Plan: | Bedrijvenpark A1 |
---|---|
Status: | onherroepelijk |
Plantype: | bestemmingsplan |
IMRO-idn: | NL.IMRO.0150.D124-OH01 |
Streekplan Overijssel 2000+ (Provincie Overijssel, 2000)
Het Streekplan Overijssel 2000+ (Provincie Overijssel, 2000) constateert voor de functie werken in Deventer het volgende:
"Er bestaat behoefte aan een divers aanbod van bedrijfs- en kantorenterreinen, waarbij ontsluiting en inrichting voldoende attractief moeten zijn om concentratie van bedrijven en kantoren in de stad te ondersteunen. Voor de periode tot 2020 zal er minimaal zo'n 160 han bedrijfsterrein ontwikkeld moeten worden."2
Het streekplan maakt melding van de ontwikkeling van het gebied Epse-Noord als bedrijventerrein3. Een milieueffectrapport (MER) zal de gevolgen voor het milieu in beeld brengen.
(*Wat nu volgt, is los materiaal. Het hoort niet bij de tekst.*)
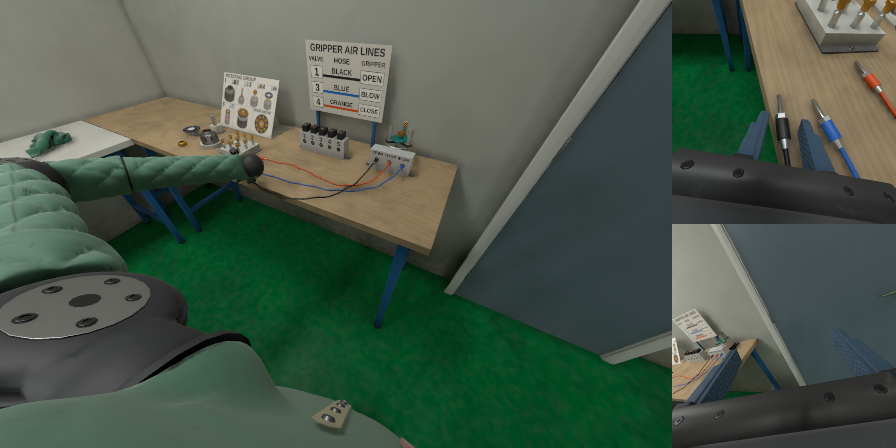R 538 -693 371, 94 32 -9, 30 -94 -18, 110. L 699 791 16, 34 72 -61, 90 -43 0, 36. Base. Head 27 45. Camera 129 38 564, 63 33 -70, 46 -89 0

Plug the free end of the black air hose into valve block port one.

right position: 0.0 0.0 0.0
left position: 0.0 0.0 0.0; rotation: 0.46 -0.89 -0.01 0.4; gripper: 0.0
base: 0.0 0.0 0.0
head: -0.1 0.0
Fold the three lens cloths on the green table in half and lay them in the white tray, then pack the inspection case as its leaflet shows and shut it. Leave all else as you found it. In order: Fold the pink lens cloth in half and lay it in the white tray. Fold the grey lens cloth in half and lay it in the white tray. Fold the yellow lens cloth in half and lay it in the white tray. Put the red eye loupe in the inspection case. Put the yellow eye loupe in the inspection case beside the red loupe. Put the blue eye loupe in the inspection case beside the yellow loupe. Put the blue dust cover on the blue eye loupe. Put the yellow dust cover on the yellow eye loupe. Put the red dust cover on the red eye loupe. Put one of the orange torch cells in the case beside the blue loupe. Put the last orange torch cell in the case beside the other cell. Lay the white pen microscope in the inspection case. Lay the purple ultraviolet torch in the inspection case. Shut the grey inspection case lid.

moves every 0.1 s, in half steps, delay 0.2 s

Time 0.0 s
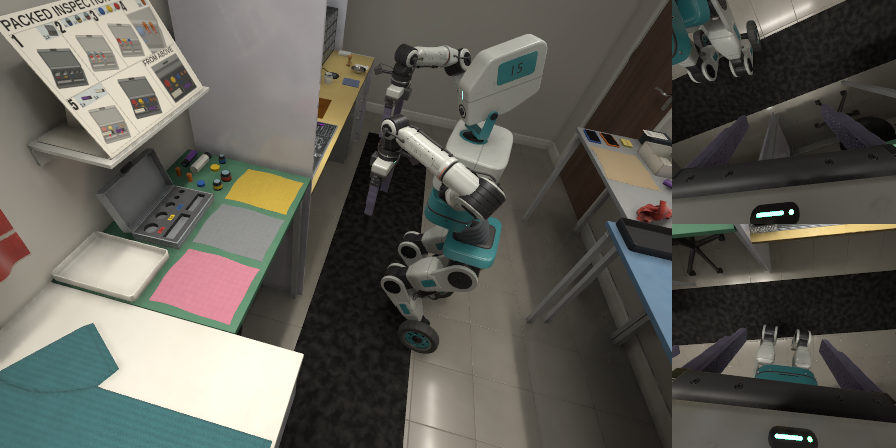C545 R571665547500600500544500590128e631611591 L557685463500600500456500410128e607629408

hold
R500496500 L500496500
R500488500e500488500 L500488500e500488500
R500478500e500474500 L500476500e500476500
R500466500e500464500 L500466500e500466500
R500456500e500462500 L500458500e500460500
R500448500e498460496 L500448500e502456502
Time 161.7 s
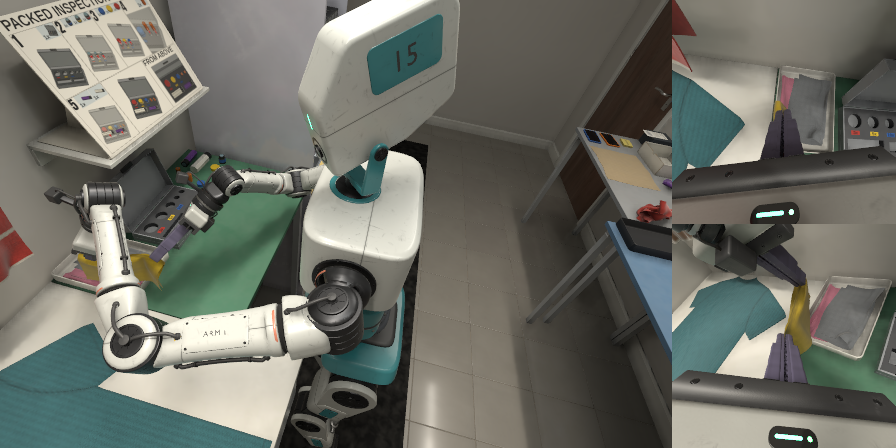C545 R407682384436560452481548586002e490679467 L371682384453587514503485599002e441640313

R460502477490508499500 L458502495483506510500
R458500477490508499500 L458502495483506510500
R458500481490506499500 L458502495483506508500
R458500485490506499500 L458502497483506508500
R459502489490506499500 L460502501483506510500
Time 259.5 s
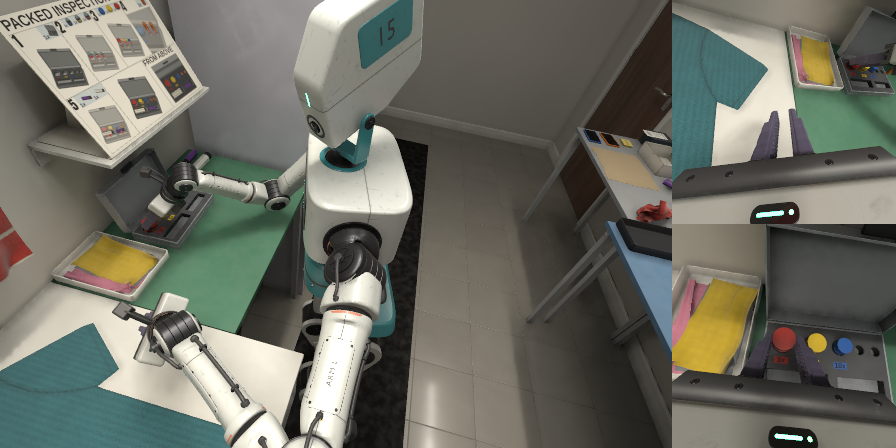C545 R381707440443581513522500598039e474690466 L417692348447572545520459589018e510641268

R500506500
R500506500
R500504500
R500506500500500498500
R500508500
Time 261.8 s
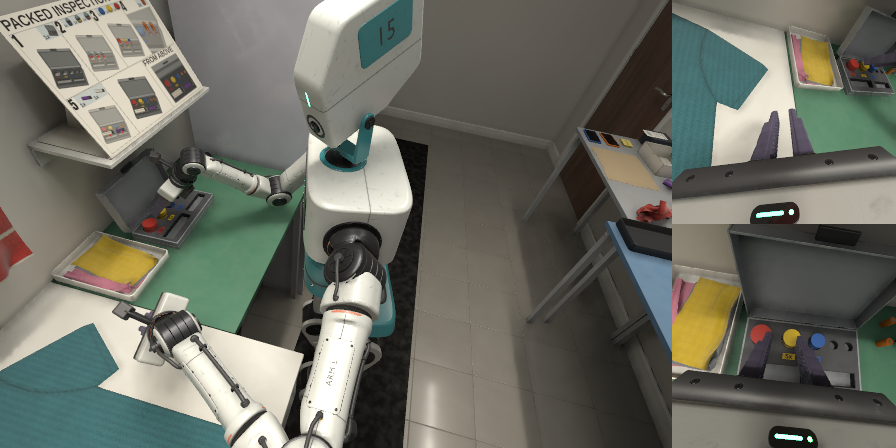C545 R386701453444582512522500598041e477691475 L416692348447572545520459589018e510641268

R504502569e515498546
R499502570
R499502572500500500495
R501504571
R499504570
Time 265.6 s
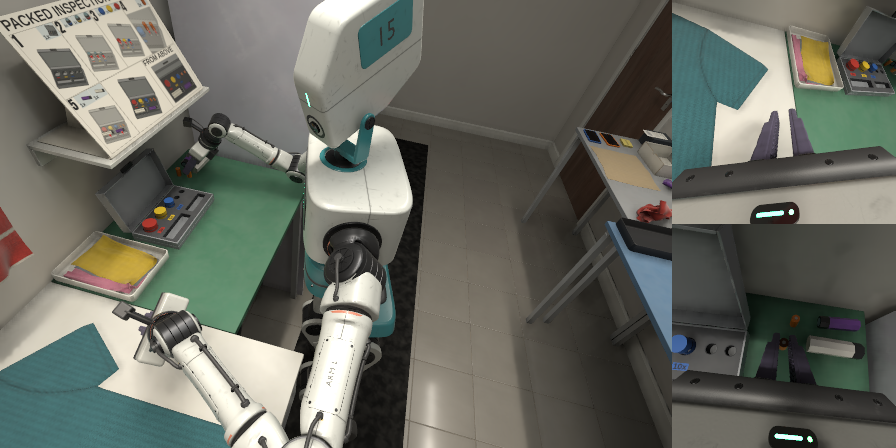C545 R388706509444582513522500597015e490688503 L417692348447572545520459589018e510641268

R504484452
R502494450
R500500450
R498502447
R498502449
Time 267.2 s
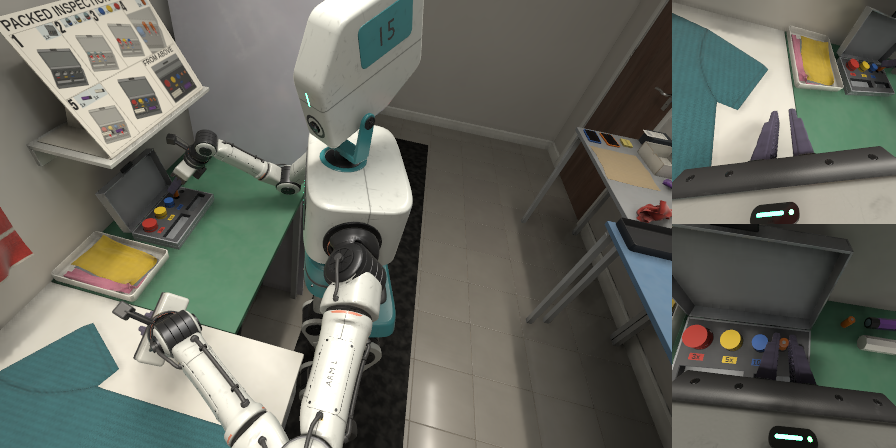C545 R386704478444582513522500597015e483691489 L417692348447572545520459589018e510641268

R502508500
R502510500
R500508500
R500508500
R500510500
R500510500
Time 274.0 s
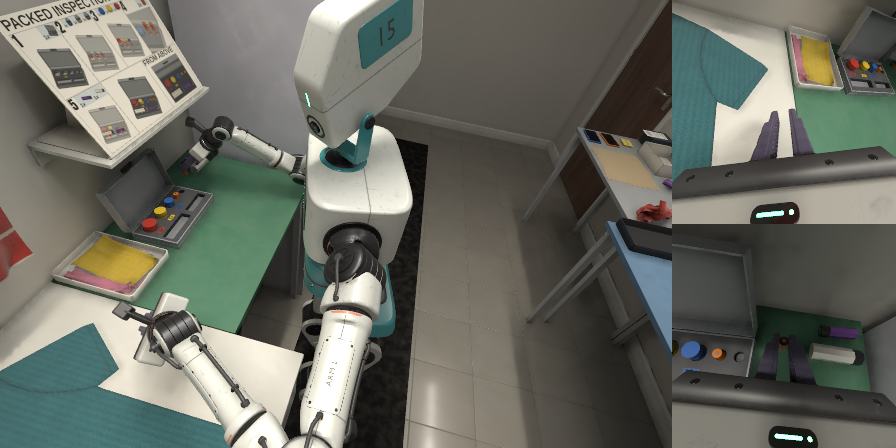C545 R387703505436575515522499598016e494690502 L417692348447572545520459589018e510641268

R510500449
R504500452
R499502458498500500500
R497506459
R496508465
Voorts wordt gewezen op de nabijheid van het spoor die in potentie een multimodale vervoersontsluiting mogelijk kan maken. Ter bescherming van het leefmilieu in Epse zal voorzien moeten worden in een ruime bufferzone.
In het Streekplan is de Dortherbeek aangewezen als ecologische verbindingszone, model laaglandbeek. Ten oosten van de spoorlijn Deventer-Zutphen ligt het terrein Oxerhof, dat deel uitmaakt van de Ecologische Hoofdstructuur (EHS).
Op afbeelding 2.2, de 'belemmeringenkaart' uit het Streekplan, is te zien dat het plangebied eveneens ligt binnen de aanduiding "grondwaterbeschermingsgebied verbod op diepe boringen".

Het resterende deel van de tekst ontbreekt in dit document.